All talks are held on Wednesdays in the STScI John N. Bahcall Auditorium at 3:30 p.m. preceded by tea at 3:15 p.m.

Please direct questions or comments to the colloquium committee . The 2015-16 committee members are Peter McCullough (chair), Jennifer Lotz, and Laura Watkins.

STScI presents live and archived webcasting of talks and Colloquium Series.

Date Speaker/Title
Sept. 02 Casey Papovich (Texas A&M)
Title: Witnessing Galaxy Formation from Modern Infrared Surveys
Abstract: One of the great triumphs of astrophysics is that we are able to predict the growth of dark-matter structures in our Universe with high accuracy. I will discuss how we use observations of galaxies to trace these dark matter structures, and how we use observations of some of the most distant galaxies to measure directly the properties of galaxies as they evolve.

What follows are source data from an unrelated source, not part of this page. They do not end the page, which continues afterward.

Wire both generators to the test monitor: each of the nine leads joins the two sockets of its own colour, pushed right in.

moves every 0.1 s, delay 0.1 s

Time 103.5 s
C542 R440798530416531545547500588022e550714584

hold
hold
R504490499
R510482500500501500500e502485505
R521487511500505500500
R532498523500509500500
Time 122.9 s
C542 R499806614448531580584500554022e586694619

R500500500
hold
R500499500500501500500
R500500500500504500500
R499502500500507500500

I will focus on results from two modern surveys using near-Infrared (IR) imaging (beyond 1 micron): the FourStar Galaxy Evolution (ZFOURGE) survey and the Cosmic Assembly Near-IR Deep Extragalactic Legacy Survey (CANDELS), which use very deep imaging from the Magellan Observatory in Chile and observations from the Hubble Space Telescope. Combined with observations at far-IR wavelengths from the Spitzer Space Telescope and the Herschel Observatory, I will show the typical (median) star-formation history, stellar-mass assembly history, and structural formation history of galaxies like the Milky Way and Andromeda galaxies over the past 10 billion years. I will also discuss evidence that galaxies depart widely from this "typical" evolution, and that the Milky Way and Andromeda themselves may be examples of such "atypical" evolution for galaxies of their size. I will discuss ongoing and future research to understand the formation epochs of galaxies, where the ultimate goal is to form a coherent physical theory for galaxy formation.
Host: Harry Ferguson
Sept. 09 Mark Reid (Harvard–Smithsonian Center for Astrophysics)

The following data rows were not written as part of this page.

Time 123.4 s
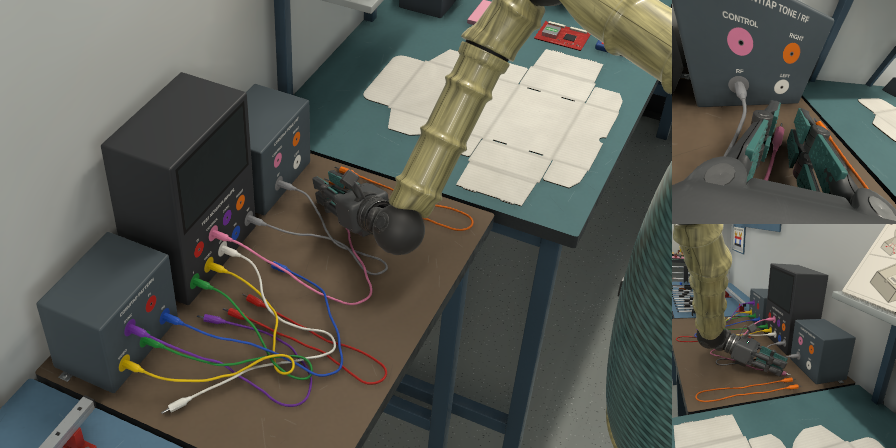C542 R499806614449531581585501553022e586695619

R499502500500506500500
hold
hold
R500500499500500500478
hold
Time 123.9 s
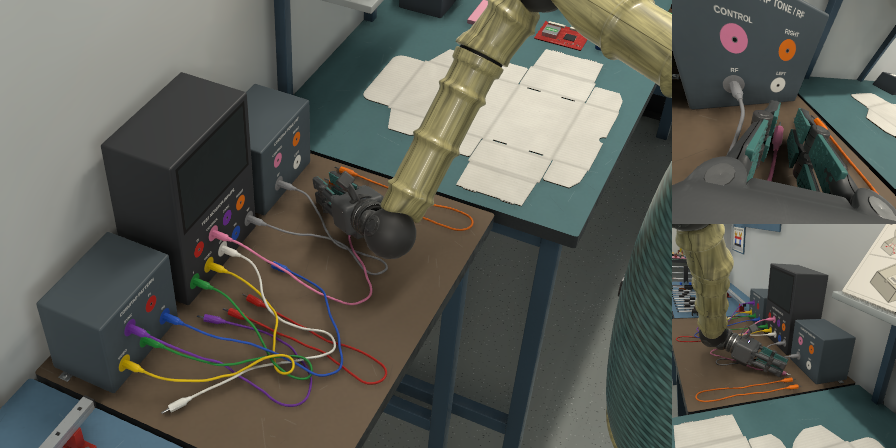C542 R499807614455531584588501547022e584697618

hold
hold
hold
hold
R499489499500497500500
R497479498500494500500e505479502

Title: Mapping the Milky Way: The BeSSeL Survey
Abstract: Over 2000 years ago, Hipparcus measured the distance to the Moon by triangulating from two locations across the Mediterranean Sea. However, determining distances to stars proved much more difficult. Many of the best scientists of the 16th through 18th centuries attempted to measure stellar parallax, not only to determine the scale of the cosmos but also to test Heliocentric cosmologies. While these efforts failed, along the way they lead to many discoveries, including atmospheric refraction, precession, and aberration of light. It was not until the 19th century that Bessel measured the first stellar parallax.
Distance measurement in astronomy remained a difficult problem even into the early 20th century, when the nature of "spiral nebulae" was still debated. While we now know the distances of galaxies at the edge of the Universe, we have only just begun to measure distances accurately throughout the Milky Way. Using the Very Long Baseline Array, we now can achieve parallax accuracies of 10 micro-arcseconds! I will present new results on parallaxes and motions of star forming regions from the BeSSeL Survey. These measurements address the nature of the spiral structure, size, rotation speed, and mass of the Milky Way.
Host: Johannes Sahlmann
Sept. 16 Zeljko Ivezic (University of Washington)
Title: What Did We Learn about the Milky Way during the Last Decade, and What Shall We Learn Using Gaia and LSST?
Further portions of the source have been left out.